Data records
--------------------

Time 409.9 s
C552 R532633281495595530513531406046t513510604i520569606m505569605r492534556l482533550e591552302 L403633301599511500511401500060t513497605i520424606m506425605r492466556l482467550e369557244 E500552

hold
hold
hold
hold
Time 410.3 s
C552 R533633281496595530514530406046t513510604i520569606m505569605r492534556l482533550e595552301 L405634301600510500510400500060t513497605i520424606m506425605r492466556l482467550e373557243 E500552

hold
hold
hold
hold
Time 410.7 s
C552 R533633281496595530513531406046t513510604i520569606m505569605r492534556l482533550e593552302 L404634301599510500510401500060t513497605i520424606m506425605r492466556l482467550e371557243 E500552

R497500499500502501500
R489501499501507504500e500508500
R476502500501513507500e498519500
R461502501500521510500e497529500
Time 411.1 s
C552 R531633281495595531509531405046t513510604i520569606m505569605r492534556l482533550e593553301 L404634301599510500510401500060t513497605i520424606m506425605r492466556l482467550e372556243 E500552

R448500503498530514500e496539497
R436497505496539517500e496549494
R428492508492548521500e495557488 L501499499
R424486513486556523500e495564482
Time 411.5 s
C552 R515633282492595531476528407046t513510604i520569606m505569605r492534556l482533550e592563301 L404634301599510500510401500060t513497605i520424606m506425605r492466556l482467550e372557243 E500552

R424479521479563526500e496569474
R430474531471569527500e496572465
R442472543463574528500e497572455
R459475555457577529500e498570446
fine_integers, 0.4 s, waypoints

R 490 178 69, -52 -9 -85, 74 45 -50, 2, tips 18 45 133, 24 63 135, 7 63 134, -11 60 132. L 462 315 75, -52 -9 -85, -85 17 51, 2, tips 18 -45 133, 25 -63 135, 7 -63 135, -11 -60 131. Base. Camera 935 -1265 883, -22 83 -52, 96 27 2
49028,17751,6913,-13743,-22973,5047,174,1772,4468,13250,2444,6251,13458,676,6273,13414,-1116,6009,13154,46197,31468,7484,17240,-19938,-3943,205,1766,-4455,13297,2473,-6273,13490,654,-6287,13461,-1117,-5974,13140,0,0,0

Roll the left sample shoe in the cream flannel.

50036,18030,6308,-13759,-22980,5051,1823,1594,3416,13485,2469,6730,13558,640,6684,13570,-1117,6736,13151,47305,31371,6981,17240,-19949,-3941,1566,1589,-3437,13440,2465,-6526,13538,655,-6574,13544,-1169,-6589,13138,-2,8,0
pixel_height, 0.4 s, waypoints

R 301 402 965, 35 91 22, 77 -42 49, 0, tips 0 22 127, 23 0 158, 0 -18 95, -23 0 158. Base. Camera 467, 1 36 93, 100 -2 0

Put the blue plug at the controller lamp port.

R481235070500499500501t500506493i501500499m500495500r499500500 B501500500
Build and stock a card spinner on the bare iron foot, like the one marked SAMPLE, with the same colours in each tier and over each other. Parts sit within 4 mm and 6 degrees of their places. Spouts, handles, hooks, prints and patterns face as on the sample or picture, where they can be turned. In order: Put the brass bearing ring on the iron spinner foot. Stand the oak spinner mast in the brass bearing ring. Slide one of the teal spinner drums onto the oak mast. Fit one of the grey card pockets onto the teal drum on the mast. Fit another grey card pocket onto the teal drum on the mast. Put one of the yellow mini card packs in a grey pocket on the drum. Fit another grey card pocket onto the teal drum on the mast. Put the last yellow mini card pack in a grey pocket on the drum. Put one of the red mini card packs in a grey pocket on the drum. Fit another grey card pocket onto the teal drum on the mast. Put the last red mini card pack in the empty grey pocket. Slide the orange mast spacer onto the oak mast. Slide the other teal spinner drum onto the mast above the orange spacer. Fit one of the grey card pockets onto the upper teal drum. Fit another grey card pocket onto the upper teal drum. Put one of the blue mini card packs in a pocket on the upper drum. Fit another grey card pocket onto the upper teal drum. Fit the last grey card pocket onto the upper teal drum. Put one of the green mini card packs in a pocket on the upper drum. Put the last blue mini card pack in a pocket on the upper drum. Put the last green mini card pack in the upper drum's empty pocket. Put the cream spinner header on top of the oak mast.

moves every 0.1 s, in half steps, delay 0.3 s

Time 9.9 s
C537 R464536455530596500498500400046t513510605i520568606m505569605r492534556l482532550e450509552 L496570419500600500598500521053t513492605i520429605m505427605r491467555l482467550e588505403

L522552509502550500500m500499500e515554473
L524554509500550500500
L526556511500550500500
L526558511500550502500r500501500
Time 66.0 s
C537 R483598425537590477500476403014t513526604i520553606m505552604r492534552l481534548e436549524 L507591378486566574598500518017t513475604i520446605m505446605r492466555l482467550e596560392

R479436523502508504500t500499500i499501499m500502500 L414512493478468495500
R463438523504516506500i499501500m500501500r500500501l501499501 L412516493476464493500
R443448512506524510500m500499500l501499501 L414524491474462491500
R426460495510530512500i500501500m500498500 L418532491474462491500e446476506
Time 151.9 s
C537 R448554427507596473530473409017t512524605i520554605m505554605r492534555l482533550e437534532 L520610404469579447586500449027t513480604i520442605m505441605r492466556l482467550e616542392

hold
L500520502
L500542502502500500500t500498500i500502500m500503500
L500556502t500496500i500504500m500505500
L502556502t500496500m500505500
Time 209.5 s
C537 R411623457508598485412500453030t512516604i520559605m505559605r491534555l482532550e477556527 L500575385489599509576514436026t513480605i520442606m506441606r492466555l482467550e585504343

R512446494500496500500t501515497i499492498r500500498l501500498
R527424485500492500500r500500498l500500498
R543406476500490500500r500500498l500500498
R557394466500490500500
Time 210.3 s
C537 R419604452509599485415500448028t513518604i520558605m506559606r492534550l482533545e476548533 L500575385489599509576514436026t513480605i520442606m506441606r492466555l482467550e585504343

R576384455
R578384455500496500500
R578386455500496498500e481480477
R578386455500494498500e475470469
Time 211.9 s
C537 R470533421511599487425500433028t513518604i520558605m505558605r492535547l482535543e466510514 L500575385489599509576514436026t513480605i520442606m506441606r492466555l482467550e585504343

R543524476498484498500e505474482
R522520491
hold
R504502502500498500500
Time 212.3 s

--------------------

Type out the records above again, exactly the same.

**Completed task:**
Time 409.9 s
C552 R532633281495595530513531406046t513510604i520569606m505569605r492534556l482533550e591552302 L403633301599511500511401500060t513497605i520424606m506425605r492466556l482467550e369557244 E500552

hold
hold
hold
hold
Time 410.3 s
C552 R533633281496595530514530406046t513510604i520569606m505569605r492534556l482533550e595552301 L405634301600510500510400500060t513497605i520424606m506425605r492466556l482467550e373557243 E500552

hold
hold
hold
hold
Time 410.7 s
C552 R533633281496595530513531406046t513510604i520569606m505569605r492534556l482533550e593552302 L404634301599510500510401500060t513497605i520424606m506425605r492466556l482467550e371557243 E500552

R497500499500502501500
R489501499501507504500e500508500
R476502500501513507500e498519500
R461502501500521510500e497529500
Time 411.1 s
C552 R531633281495595531509531405046t513510604i520569606m505569605r492534556l482533550e593553301 L404634301599510500510401500060t513497605i520424606m506425605r492466556l482467550e372556243 E500552

R448500503498530514500e496539497
R436497505496539517500e496549494
R428492508492548521500e495557488 L501499499
R424486513486556523500e495564482
Time 411.5 s
C552 R515633282492595531476528407046t513510604i520569606m505569605r492534556l482533550e592563301 L404634301599510500510401500060t513497605i520424606m506425605r492466556l482467550e372557243 E500552

R424479521479563526500e496569474
R430474531471569527500e496572465
R442472543463574528500e497572455
R459475555457577529500e498570446
fine_integers, 0.4 s, waypoints

R 490 178 69, -52 -9 -85, 74 45 -50, 2, tips 18 45 133, 24 63 135, 7 63 134, -11 60 132. L 462 315 75, -52 -9 -85, -85 17 51, 2, tips 18 -45 133, 25 -63 135, 7 -63 135, -11 -60 131. Base. Camera 935 -1265 883, -22 83 -52, 96 27 2
49028,17751,6913,-13743,-22973,5047,174,1772,4468,13250,2444,6251,13458,676,6273,13414,-1116,6009,13154,46197,31468,7484,17240,-19938,-3943,205,1766,-4455,13297,2473,-6273,13490,654,-6287,13461,-1117,-5974,13140,0,0,0

Roll the left sample shoe in the cream flannel.

50036,18030,6308,-13759,-22980,5051,1823,1594,3416,13485,2469,6730,13558,640,6684,13570,-1117,6736,13151,47305,31371,6981,17240,-19949,-3941,1566,1589,-3437,13440,2465,-6526,13538,655,-6574,13544,-1169,-6589,13138,-2,8,0
pixel_height, 0.4 s, waypoints

R 301 402 965, 35 91 22, 77 -42 49, 0, tips 0 22 127, 23 0 158, 0 -18 95, -23 0 158. Base. Camera 467, 1 36 93, 100 -2 0

Put the blue plug at the controller lamp port.

R481235070500499500501t500506493i501500499m500495500r499500500 B501500500
Build and stock a card spinner on the bare iron foot, like the one marked SAMPLE, with the same colours in each tier and over each other. Parts sit within 4 mm and 6 degrees of their places. Spouts, handles, hooks, prints and patterns face as on the sample or picture, where they can be turned. In order: Put the brass bearing ring on the iron spinner foot. Stand the oak spinner mast in the brass bearing ring. Slide one of the teal spinner drums onto the oak mast. Fit one of the grey card pockets onto the teal drum on the mast. Fit another grey card pocket onto the teal drum on the mast. Put one of the yellow mini card packs in a grey pocket on the drum. Fit another grey card pocket onto the teal drum on the mast. Put the last yellow mini card pack in a grey pocket on the drum. Put one of the red mini card packs in a grey pocket on the drum. Fit another grey card pocket onto the teal drum on the mast. Put the last red mini card pack in the empty grey pocket. Slide the orange mast spacer onto the oak mast. Slide the other teal spinner drum onto the mast above the orange spacer. Fit one of the grey card pockets onto the upper teal drum. Fit another grey card pocket onto the upper teal drum. Put one of the blue mini card packs in a pocket on the upper drum. Fit another grey card pocket onto the upper teal drum. Fit the last grey card pocket onto the upper teal drum. Put one of the green mini card packs in a pocket on the upper drum. Put the last blue mini card pack in a pocket on the upper drum. Put the last green mini card pack in the upper drum's empty pocket. Put the cream spinner header on top of the oak mast.

moves every 0.1 s, in half steps, delay 0.3 s

Time 9.9 s
C537 R464536455530596500498500400046t513510605i520568606m505569605r492534556l482532550e450509552 L496570419500600500598500521053t513492605i520429605m505427605r491467555l482467550e588505403

L522552509502550500500m500499500e515554473
L524554509500550500500
L526556511500550500500
L526558511500550502500r500501500
Time 66.0 s
C537 R483598425537590477500476403014t513526604i520553606m505552604r492534552l481534548e436549524 L507591378486566574598500518017t513475604i520446605m505446605r492466555l482467550e596560392

R479436523502508504500t500499500i499501499m500502500 L414512493478468495500
R463438523504516506500i499501500m500501500r500500501l501499501 L412516493476464493500
R443448512506524510500m500499500l501499501 L414524491474462491500
R426460495510530512500i500501500m500498500 L418532491474462491500e446476506
Time 151.9 s
C537 R448554427507596473530473409017t512524605i520554605m505554605r492534555l482533550e437534532 L520610404469579447586500449027t513480604i520442605m505441605r492466556l482467550e616542392

hold
L500520502
L500542502502500500500t500498500i500502500m500503500
L500556502t500496500i500504500m500505500
L502556502t500496500m500505500
Time 209.5 s
C537 R411623457508598485412500453030t512516604i520559605m505559605r491534555l482532550e477556527 L500575385489599509576514436026t513480605i520442606m506441606r492466555l482467550e585504343

R512446494500496500500t501515497i499492498r500500498l501500498
R527424485500492500500r500500498l500500498
R543406476500490500500r500500498l500500498
R557394466500490500500
Time 210.3 s
C537 R419604452509599485415500448028t513518604i520558605m506559606r492534550l482533545e476548533 L500575385489599509576514436026t513480605i520442606m506441606r492466555l482467550e585504343

R576384455
R578384455500496500500
R578386455500496498500e481480477
R578386455500494498500e475470469
Time 211.9 s
C537 R470533421511599487425500433028t513518604i520558605m505558605r492535547l482535543e466510514 L500575385489599509576514436026t513480605i520442606m506441606r492466555l482467550e585504343

R543524476498484498500e505474482
R522520491
hold
R504502502500498500500
Time 212.3 s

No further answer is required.